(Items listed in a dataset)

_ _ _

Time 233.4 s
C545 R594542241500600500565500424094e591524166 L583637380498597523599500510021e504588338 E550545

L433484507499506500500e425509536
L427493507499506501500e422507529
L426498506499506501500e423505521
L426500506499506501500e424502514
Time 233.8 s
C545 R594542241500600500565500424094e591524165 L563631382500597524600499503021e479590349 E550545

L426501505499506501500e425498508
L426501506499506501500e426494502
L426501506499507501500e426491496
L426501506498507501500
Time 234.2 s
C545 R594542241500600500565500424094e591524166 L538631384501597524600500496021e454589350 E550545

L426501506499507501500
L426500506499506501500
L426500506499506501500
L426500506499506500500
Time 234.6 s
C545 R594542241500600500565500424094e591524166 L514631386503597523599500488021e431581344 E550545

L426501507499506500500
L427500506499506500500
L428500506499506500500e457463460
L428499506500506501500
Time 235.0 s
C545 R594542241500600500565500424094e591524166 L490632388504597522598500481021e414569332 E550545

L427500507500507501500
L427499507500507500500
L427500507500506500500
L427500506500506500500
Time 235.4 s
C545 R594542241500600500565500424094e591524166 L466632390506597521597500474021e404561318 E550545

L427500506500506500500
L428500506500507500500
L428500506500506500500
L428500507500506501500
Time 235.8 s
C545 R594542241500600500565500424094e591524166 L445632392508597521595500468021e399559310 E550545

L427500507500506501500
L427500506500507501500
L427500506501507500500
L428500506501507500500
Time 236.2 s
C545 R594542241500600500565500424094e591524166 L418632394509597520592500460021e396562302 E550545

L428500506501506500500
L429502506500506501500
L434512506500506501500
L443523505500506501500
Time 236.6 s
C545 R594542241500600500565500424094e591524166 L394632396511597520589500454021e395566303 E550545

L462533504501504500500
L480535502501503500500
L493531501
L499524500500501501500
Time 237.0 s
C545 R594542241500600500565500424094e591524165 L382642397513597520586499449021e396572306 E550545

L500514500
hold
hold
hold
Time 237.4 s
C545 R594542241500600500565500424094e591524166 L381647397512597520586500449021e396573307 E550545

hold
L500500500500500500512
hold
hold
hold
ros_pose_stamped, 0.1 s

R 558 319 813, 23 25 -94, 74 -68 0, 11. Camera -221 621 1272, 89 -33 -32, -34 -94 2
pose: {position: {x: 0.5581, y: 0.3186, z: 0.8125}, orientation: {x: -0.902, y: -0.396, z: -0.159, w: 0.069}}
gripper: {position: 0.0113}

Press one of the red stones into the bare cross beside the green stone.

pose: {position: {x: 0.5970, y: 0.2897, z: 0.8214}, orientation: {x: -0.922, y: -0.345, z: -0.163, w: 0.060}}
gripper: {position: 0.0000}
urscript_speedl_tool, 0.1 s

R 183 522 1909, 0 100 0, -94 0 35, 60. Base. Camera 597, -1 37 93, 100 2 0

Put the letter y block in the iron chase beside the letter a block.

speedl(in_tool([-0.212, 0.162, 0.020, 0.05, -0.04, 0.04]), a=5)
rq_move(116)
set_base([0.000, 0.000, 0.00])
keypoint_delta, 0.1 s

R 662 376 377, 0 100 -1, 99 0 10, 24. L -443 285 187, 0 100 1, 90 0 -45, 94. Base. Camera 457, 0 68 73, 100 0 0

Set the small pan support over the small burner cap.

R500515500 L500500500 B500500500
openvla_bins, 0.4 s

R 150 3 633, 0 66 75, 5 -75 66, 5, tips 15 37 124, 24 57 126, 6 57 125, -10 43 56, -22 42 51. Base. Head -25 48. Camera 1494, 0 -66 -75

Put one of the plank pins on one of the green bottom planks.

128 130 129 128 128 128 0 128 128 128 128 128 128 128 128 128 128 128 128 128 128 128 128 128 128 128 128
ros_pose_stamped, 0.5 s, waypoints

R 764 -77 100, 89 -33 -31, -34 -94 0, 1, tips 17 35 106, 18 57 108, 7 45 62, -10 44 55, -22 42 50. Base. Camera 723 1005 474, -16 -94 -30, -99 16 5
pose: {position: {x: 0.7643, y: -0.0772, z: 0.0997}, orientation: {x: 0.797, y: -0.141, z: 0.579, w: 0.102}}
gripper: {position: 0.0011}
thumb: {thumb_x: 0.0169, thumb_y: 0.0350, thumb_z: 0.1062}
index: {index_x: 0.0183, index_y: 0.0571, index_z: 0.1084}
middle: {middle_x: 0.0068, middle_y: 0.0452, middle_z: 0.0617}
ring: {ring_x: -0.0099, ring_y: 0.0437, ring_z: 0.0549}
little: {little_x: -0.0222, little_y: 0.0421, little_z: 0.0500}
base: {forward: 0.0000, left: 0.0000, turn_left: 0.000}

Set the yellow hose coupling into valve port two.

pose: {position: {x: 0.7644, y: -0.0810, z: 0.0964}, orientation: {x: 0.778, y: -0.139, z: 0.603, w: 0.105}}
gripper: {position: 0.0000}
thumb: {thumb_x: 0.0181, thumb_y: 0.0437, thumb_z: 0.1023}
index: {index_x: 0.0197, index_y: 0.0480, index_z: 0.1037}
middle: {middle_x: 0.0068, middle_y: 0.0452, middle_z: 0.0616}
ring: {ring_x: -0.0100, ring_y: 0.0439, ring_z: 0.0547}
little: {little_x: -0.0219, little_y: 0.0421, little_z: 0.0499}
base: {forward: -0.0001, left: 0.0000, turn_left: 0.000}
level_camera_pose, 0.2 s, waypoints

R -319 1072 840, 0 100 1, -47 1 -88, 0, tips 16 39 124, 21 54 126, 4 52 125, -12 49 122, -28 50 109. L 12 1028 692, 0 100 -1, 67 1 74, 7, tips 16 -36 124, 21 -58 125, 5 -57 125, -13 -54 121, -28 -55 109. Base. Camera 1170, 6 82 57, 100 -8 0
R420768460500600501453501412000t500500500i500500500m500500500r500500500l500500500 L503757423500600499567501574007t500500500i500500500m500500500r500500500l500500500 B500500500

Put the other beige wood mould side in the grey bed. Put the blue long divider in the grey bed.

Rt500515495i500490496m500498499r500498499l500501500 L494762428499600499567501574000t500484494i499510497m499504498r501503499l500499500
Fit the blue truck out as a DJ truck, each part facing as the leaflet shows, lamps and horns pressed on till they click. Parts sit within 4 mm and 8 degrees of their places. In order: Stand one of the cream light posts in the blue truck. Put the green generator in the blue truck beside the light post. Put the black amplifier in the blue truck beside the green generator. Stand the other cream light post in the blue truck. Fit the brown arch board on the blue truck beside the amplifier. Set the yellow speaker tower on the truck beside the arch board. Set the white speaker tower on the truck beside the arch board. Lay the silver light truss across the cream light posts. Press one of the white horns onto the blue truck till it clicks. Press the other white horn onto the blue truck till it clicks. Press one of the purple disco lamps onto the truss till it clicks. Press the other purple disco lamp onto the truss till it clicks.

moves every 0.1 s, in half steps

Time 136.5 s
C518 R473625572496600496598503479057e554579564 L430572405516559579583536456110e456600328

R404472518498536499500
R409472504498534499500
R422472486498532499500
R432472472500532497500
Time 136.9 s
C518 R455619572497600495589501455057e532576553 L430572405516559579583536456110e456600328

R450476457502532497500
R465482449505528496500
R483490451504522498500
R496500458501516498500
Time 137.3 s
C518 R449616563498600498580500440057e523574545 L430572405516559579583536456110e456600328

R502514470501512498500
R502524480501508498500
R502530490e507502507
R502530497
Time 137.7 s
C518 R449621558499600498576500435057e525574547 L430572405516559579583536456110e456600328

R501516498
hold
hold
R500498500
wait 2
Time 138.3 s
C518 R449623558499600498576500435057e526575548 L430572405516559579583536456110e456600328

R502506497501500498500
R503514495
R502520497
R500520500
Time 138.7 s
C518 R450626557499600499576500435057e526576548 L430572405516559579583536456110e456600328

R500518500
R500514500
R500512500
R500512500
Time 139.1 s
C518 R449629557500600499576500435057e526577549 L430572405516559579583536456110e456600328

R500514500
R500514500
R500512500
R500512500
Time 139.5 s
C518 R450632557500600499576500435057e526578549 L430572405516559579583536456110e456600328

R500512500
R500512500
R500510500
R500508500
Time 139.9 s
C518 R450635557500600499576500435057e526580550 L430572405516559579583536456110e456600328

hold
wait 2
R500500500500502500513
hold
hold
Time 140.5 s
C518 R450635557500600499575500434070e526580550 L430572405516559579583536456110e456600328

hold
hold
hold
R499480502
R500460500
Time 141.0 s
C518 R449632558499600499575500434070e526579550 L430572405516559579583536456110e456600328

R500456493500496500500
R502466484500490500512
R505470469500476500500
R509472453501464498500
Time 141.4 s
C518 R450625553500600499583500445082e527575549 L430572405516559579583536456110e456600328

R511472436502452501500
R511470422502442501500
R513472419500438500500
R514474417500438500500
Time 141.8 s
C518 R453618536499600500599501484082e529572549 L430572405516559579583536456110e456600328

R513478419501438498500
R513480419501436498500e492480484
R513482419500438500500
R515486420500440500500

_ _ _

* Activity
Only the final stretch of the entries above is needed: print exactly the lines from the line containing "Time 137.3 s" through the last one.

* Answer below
Time 137.3 s
C518 R449616563498600498580500440057e523574545 L430572405516559579583536456110e456600328

R502514470501512498500
R502524480501508498500
R502530490e507502507
R502530497
Time 137.7 s
C518 R449621558499600498576500435057e525574547 L430572405516559579583536456110e456600328

R501516498
hold
hold
R500498500
wait 2
Time 138.3 s
C518 R449623558499600498576500435057e526575548 L430572405516559579583536456110e456600328

R502506497501500498500
R503514495
R502520497
R500520500
Time 138.7 s
C518 R450626557499600499576500435057e526576548 L430572405516559579583536456110e456600328

R500518500
R500514500
R500512500
R500512500
Time 139.1 s
C518 R449629557500600499576500435057e526577549 L430572405516559579583536456110e456600328

R500514500
R500514500
R500512500
R500512500
Time 139.5 s
C518 R450632557500600499576500435057e526578549 L430572405516559579583536456110e456600328

R500512500
R500512500
R500510500
R500508500
Time 139.9 s
C518 R450635557500600499576500435057e526580550 L430572405516559579583536456110e456600328

hold
wait 2
R500500500500502500513
hold
hold
Time 140.5 s
C518 R450635557500600499575500434070e526580550 L430572405516559579583536456110e456600328

hold
hold
hold
R499480502
R500460500
Time 141.0 s
C518 R449632558499600499575500434070e526579550 L430572405516559579583536456110e456600328

R500456493500496500500
R502466484500490500512
R505470469500476500500
R509472453501464498500
Time 141.4 s
C518 R450625553500600499583500445082e527575549 L430572405516559579583536456110e456600328

R511472436502452501500
R511470422502442501500
R513472419500438500500
R514474417500438500500
Time 141.8 s
C518 R453618536499600500599501484082e529572549 L430572405516559579583536456110e456600328

R513478419501438498500
R513480419501436498500e492480484
R513482419500438500500
R515486420500440500500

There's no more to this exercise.